Ils ne voulaient pas entendre, ce que je ne pouvais désormais plus dire. Cacher mes pensées était un ordre. Ils contribuaient à taire ma vérité, à ensemencer ma part de mystère.
Puis les maîtres dirent que je ne disais pas tout.
Que j'avais quelque chose à me reprocher, qu'ils ne voulaient pas entendre. Que si cauchemar il y avait, c'était un don de notre dieu.
Une bénédiction pour me racheter. Les cauchemars se vouaient à mon salut. Ils n'étaient pas une punition, mais une chance.
Le Seigneur avait choisi cette voie pour moi. Si je l'acceptais je serais guéri pour l'éternité. Et le chapitre de mes tourments étaient clos pour eux.
Et je ne dormirais pas du sommeil du juste, tant que je n'en serais pas un. Ma fragilité issue de ma petite enfance, les efforts qui avaient été faits pour que je vive méritaient ce prix exorbitant.
Je devais la vie à des personnes qui avaient veillée pour moi. Mes nuits terribles avaient parfois le goût du sang.
Les horreurs qui m'envahissaient la nuit avaient des visages humains. C'était des guerriers étranges et cruels, dont je pouvais décrire des mœurs et des coutumes qui n'avaient rien des nôtres.
De tels démons existaient-ils ? Comment lutter contre des diables dont l'existence était sans cesse remise en question ?
Car nos adversaires me regardaient, la nuit, avec la ferme intention de me nuire. Et je les affrontais, perdaient souvent ces combats durant mes nuits. Et au réveil, ils cessaient de me harceler, perdaient à leur tour toute consistance. Mais ils avaient mon repos comme butin.

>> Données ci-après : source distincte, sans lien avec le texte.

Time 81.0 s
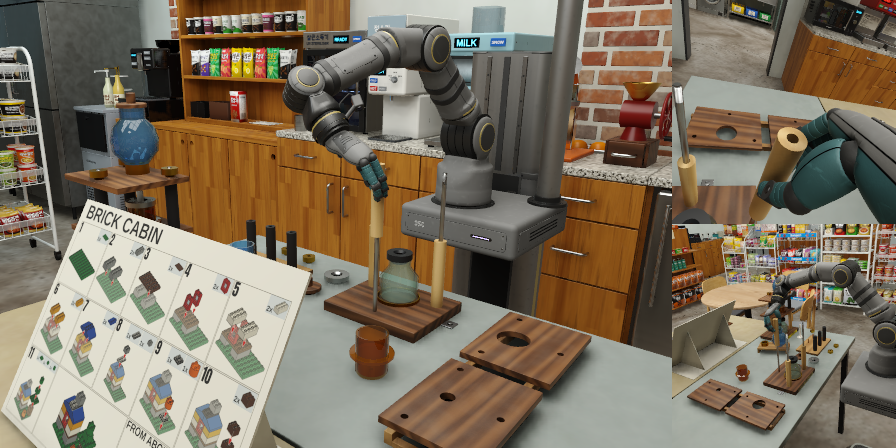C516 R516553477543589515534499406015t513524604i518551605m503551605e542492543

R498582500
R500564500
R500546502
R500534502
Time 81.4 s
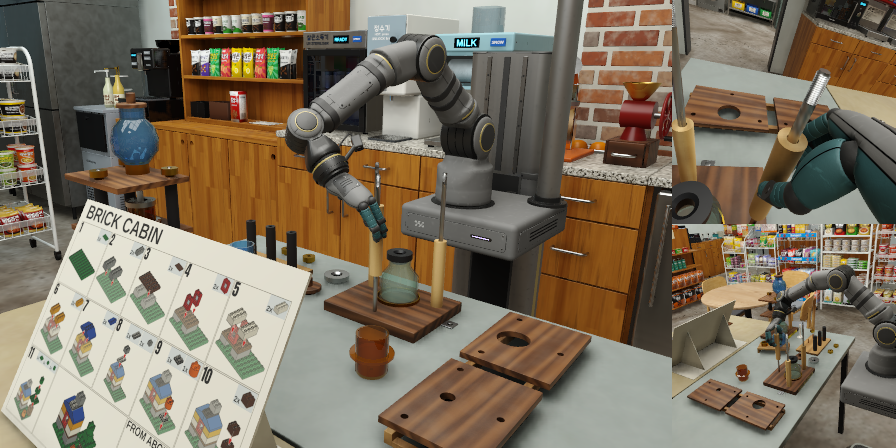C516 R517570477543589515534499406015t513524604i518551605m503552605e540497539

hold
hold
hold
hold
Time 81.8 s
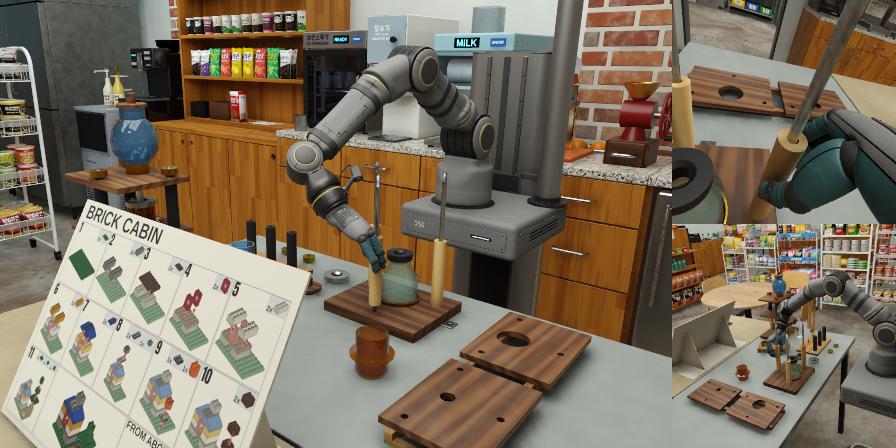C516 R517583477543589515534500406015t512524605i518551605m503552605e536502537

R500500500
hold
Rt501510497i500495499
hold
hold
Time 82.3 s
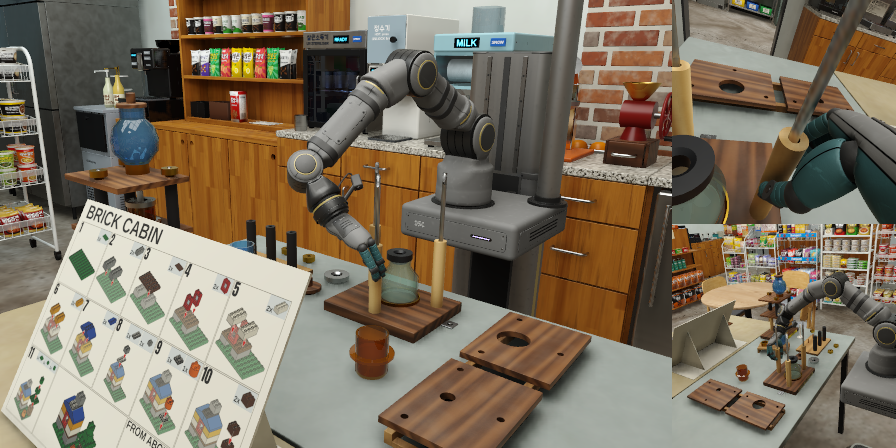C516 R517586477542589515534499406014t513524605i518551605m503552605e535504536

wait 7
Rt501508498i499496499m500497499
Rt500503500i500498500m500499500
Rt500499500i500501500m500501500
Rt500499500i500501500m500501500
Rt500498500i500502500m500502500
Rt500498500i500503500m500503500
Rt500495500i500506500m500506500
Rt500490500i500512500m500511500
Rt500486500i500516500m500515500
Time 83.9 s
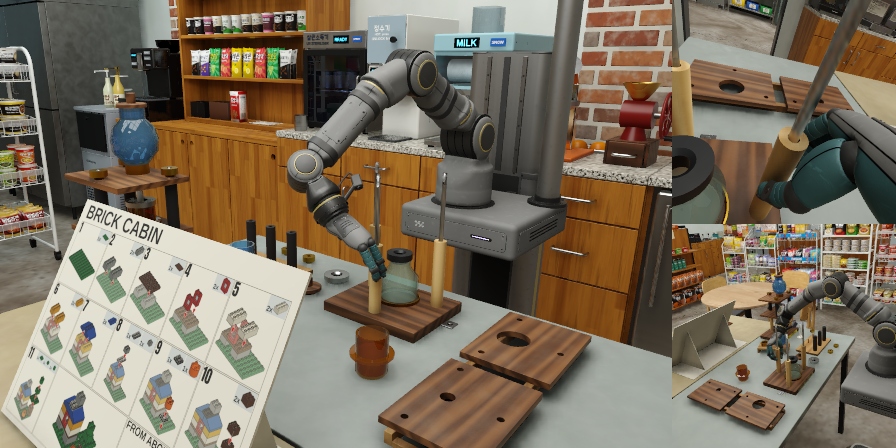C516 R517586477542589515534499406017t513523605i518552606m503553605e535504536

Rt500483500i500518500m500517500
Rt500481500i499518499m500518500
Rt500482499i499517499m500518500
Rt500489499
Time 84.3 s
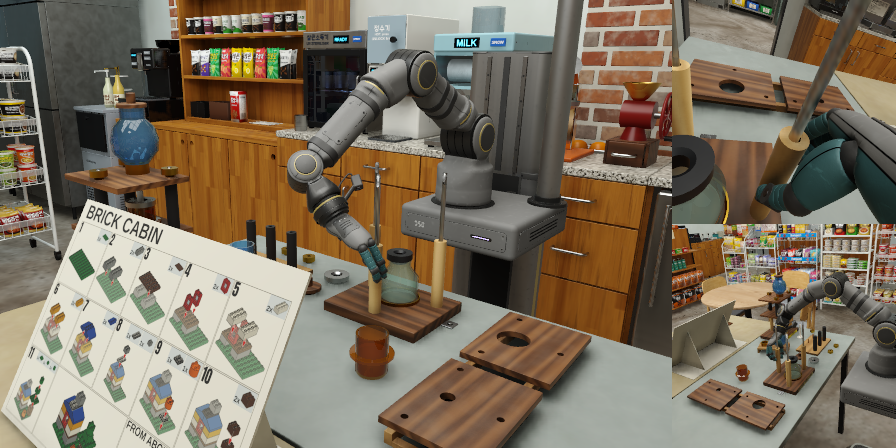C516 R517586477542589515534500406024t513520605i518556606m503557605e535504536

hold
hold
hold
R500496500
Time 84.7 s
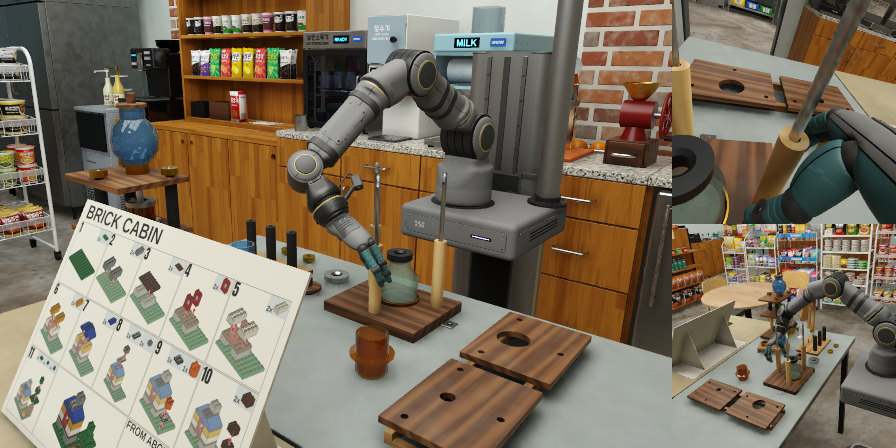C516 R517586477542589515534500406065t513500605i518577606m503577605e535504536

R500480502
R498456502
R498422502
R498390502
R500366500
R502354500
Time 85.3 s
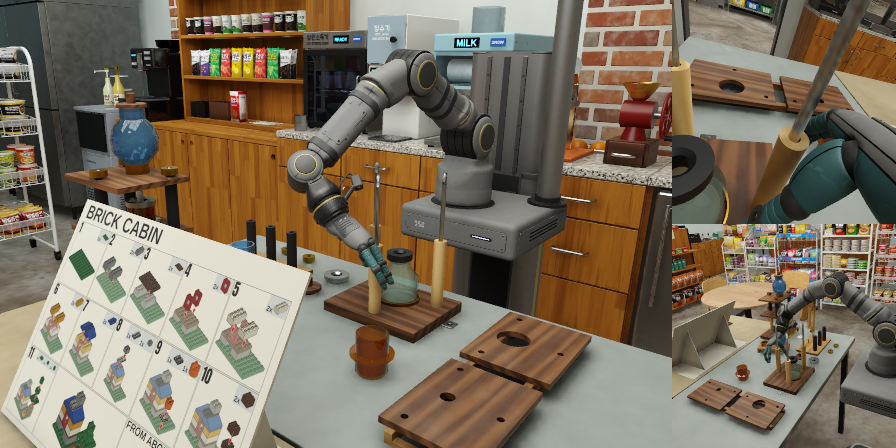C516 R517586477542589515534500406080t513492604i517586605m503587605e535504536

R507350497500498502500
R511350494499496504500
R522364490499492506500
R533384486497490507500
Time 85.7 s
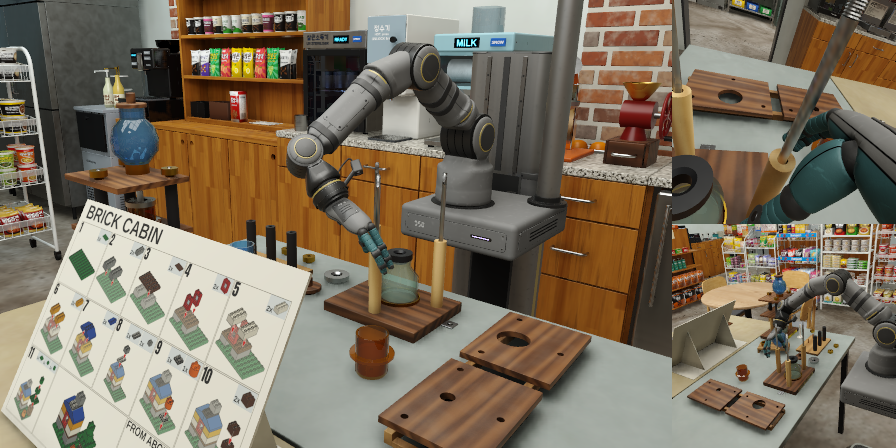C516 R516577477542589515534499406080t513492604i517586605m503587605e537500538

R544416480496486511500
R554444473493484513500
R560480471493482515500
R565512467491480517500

Ma fatigue me rendait moins bon. Je me pensais doux et prêt à servir. Mes pieuses intentions étaient balayées comme le sable par le vent.
Ces guerriers étaient plus forts que mon apitoiement. Je pouvais me taire et nier leur puissance, mais rien ne les empêchait de dévaster la mienne.
Mes cauchemars me montraient des guerriers singuliers, tels que je n'en avais jamais vu. Ils étaient parfois à cheval, aussi nombreux qu'un essaim d'abeille.
Ils pouvaient apparaître de partout, furieux et enragés. Ils chassaient le gibier comme ils abattaient les hommes. Ils avaient les jambes courtes, tandis que tout le reste de leurs corps était imposant.
Ils croyaient en d'autres dieux, d'autres héros. Ils vénéraient des espèces de sorciers, qui prétendaient faire le lien entre la terre et le ciel, et intercéder avec les enfers.
Ils tuaient, massacraient, depuis des générations. Mes songes nocturnes, angoissants comme seule l'obscurité pouvait l'être, me les montraient en détails. Et rien ne pouvaient les arrêter.
C'étaient des envahisseurs par choix, et les atrocités auxquelles ils se livraient auraient condamnées un chrétien en un regard. La lutte pour la vie était un carnage dont ils nous rendaient coupables.
Notre Eglise exigeait qu'un terme soit mis à leur progression. Les villages brûlaient, les champs étaient piétinés, les hommes percés de leurs flèches, les femmes fendues par leurs longues épées, les enfants dépecés par leur coutelas d'os, les vieillards traînés dans les mares de sangs par des cordes lacées aux selles de leurs chevaux.
Ces monstres si peu humains, sans barbes, puissants dans leurs malheureux péchés, guettaient ma faiblesse.
Je ne savais pas à qui parler de tant de détails alarmants. Quand j'interrogeais prudemment les novices sur leurs rêves, ils étaient peu gênés de m'en parler, et aucun d'eux n'en avait de similaires.
J'étais seul avec mon tourment, coupable de je ne savais quel crime qui me poursuivait dans le sommeil.
Quelqu'un devait les arrêter, car j'avais peur de ne pas réveiller, qu'un démon se serve de mes peurs pour me trahir.
J'étais agité de la fin du jour au petit matin, et ma mauvaise réputation croissait avec les accusations et les inutiles flagellations pénitentielles.
Une nuit je criai de peur, éveillant un postulant qui partageait mon lieu de repos. Il me dirait plus tard, sur le ton de la confidence, que j'avais demandé de l'aide à un empereur, que j'avais nommé Othon le Grand.